Part 2: Design an easily accessible summative assessment (Approximately two to three pages)

  1. Identify the grade level and subject matter and a measurable unit objective(s) and align with the stated standard as prescribed in the original instructional plan from either Week Three or Four and referenced from the Common Core State Standards Initiative.
  2. Create a minimum of six, no more than ten, problems/questions/tasks for students to complete that include a variety of test item types (selected response, short answer, extended written response, and/or performance).
  3. Label each question with its corresponding:
    • Objective(s) (if more than one is being assessed)
    • Depth of Knowledge (DOK) levels (Note at least two different cognitive levels must be measured on this assessment.)
  4. Define and discuss criteria for scoring extended response and performance items.

Part 3: Provide Assessment Reflection (One to two pages).

  1. Define how you determined mastery.
  2. Explain how you will accommodate or modify for the special population previously described in Week Four (two students with specific learning disabilities in reading and math, one ADHD student, and one English language learner).
  3. Describe how you will use the evidence collected.

Grading: You will submit a SINGLE document clearly labeled as Parts 1, 2, and 3. APA formatting will be followed, including the required cover and reference pages. You must use a minimum of five scholarly resources, in addition to the course text. Your resources should include a combination of peer-reviewed articles and web-based articles, and they must be cited in-text. You will be held accountable for each required subcomponent per part, viewable on the assignment rubric.

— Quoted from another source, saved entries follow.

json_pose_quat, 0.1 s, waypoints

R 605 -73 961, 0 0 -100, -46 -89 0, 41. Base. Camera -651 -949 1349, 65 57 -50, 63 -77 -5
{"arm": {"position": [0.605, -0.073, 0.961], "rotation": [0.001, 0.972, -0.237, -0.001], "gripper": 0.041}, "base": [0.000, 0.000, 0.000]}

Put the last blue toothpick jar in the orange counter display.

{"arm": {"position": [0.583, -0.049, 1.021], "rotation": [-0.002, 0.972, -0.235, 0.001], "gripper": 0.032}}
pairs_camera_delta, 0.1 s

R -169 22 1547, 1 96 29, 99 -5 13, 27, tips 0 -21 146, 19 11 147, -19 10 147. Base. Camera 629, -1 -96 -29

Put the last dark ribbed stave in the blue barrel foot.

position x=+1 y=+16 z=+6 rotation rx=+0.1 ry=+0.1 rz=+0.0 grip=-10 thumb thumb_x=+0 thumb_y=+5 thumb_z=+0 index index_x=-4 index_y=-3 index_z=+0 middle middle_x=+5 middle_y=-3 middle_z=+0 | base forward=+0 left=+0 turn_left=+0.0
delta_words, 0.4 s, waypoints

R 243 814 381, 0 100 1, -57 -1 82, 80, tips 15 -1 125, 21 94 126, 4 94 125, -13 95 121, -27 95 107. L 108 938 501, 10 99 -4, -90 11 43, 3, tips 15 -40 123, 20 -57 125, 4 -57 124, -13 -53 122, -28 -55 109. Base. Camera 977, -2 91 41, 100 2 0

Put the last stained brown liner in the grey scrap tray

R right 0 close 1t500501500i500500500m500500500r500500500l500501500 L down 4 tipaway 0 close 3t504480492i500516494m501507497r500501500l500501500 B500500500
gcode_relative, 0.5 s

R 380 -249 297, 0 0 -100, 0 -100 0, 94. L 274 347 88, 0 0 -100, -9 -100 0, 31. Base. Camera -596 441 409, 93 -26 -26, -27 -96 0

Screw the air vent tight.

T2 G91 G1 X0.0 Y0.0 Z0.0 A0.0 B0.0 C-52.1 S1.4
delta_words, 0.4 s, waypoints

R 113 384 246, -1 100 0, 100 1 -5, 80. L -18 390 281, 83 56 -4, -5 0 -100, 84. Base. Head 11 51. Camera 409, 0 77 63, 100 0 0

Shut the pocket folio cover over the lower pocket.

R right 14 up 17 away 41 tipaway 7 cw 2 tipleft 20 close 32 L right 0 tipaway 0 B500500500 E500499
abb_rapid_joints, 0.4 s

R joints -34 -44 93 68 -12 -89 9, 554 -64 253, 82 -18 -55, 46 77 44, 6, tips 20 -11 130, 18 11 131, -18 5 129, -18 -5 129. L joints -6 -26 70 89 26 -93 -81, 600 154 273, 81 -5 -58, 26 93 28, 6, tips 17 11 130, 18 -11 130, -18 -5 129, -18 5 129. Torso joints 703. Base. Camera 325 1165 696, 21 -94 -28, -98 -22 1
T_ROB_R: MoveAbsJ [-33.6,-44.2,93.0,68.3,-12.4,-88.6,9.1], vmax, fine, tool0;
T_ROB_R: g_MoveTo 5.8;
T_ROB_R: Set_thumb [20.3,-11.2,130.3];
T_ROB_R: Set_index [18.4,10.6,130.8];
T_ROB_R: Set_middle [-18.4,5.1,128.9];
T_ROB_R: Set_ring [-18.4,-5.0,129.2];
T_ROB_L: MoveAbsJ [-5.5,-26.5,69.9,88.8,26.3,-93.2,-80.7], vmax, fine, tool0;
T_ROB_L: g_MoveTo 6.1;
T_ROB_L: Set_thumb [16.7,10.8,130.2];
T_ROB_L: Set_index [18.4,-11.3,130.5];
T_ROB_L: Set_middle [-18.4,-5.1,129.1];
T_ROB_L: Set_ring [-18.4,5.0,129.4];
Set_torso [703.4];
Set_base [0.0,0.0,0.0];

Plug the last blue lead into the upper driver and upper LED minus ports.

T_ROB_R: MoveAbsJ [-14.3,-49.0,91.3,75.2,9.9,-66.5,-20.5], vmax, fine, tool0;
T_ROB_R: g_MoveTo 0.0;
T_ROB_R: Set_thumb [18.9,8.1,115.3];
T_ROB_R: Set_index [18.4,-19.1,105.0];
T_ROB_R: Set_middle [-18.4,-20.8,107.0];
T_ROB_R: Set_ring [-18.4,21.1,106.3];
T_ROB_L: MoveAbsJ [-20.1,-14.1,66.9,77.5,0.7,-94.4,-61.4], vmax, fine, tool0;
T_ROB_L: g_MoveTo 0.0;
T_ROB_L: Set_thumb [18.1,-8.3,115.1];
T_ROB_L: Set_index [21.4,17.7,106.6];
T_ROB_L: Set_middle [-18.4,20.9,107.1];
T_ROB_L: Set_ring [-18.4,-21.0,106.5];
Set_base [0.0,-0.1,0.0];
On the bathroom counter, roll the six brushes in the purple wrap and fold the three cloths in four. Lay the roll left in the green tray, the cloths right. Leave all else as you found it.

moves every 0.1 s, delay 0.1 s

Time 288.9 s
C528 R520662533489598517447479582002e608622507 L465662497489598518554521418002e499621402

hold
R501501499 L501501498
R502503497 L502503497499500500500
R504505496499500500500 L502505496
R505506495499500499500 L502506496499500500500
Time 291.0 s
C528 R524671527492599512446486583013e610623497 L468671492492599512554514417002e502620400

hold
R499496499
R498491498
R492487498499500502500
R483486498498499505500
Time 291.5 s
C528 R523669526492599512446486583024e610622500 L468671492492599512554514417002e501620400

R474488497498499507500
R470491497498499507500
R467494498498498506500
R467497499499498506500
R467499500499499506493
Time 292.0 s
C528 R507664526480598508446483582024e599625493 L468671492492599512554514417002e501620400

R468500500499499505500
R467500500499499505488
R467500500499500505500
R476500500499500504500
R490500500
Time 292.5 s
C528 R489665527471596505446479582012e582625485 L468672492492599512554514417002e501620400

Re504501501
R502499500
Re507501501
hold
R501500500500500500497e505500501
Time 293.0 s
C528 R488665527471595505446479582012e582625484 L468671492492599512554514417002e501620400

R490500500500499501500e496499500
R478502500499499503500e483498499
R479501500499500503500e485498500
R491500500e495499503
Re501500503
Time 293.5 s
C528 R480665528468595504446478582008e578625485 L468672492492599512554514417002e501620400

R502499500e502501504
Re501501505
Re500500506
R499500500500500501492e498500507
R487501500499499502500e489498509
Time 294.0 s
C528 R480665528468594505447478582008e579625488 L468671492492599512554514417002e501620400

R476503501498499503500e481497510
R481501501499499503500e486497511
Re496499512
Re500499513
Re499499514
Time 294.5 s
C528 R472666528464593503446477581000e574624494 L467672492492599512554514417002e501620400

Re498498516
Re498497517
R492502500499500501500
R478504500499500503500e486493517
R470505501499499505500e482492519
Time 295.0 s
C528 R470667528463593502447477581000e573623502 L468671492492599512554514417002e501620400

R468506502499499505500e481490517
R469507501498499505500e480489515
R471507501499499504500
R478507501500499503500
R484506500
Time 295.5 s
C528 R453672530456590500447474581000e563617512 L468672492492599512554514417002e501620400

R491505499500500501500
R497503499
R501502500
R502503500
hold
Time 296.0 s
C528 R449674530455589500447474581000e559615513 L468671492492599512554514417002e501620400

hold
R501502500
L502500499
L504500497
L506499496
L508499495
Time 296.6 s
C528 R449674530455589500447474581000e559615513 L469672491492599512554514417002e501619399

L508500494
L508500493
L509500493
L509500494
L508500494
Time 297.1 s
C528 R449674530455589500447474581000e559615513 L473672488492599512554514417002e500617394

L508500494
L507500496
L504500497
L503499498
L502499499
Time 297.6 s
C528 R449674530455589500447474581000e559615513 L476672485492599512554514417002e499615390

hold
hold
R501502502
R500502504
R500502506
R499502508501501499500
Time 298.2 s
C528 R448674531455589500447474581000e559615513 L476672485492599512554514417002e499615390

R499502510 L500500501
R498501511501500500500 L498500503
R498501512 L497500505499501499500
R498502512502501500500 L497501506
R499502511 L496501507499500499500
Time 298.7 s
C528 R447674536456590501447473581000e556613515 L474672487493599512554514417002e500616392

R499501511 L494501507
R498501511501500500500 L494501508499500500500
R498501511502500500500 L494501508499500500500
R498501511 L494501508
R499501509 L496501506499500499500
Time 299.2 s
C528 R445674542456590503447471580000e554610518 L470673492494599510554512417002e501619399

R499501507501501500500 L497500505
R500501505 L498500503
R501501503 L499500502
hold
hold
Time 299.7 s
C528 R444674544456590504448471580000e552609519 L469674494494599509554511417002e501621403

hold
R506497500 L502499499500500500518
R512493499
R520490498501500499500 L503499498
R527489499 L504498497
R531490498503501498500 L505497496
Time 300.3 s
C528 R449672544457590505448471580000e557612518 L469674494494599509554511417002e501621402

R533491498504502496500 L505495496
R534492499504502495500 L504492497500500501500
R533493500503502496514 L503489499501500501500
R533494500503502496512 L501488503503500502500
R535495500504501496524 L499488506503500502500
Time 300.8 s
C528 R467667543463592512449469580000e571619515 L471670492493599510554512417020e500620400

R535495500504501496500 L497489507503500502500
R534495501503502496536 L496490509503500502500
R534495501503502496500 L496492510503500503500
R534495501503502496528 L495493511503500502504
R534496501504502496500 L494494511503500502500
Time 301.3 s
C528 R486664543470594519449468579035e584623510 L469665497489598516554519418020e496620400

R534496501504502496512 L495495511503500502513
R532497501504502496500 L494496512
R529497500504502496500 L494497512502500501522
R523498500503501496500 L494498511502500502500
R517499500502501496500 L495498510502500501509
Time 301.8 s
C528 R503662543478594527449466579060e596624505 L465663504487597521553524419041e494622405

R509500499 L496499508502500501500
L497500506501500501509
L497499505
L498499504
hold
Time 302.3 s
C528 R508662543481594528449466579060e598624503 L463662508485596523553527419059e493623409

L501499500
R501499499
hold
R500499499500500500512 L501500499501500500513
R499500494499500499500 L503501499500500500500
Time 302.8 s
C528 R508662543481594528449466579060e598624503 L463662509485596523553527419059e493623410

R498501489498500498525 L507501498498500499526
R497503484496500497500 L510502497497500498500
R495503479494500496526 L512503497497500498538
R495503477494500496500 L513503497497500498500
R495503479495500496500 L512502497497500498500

Writing the Final ProjectThe Summative Assessment:

  1. Must be approximately eight double-spaced pages in length, and formatted according to APA style as outlined in the Ashford Writing Center.
  2. Must include a title page with the following:
    1. Title of paper
    2. Student’s name
    3. Course name and number
    4. Instructor’s name
    5. Date submitted
  3. Must begin with an introductory paragraph that has a succinct thesis statement.
  4. Must address the topic of the paper with critical thought.
  5. Must end with a conclusion that reaffirms your thesis.
  6. Must use at least five scholarly sources, in addition to the course text.
  7. Must document all sources in APA style, as outlined in the Ashford Writing Center.
  8. Must include a separate reference page, formatted according to APA style as outlined in the Ashford Writing Center.

MORE INFORMATION:
Week 6

Overview

This week students will:

  1. Use student data to guide instruction and assessment.
  2. Examine the impact differentiated instruction and assessment has on student performance.
  3. Reflect through technology.
  4. Construct a summative assessment aligned with previous work.
  5. Reflect on learning and its potential real-world applications.

Instructor Expectations

Discussion Post Expectations

In this week’s discussion, you are expected to provide well-written responses to the two discussion prompts regarding using student data to inform and adjust instruction, and a more professionally focused discussion that requires you to integrate digital tools to express yourself. Remember to follow the Guided Response prompts for both discussions.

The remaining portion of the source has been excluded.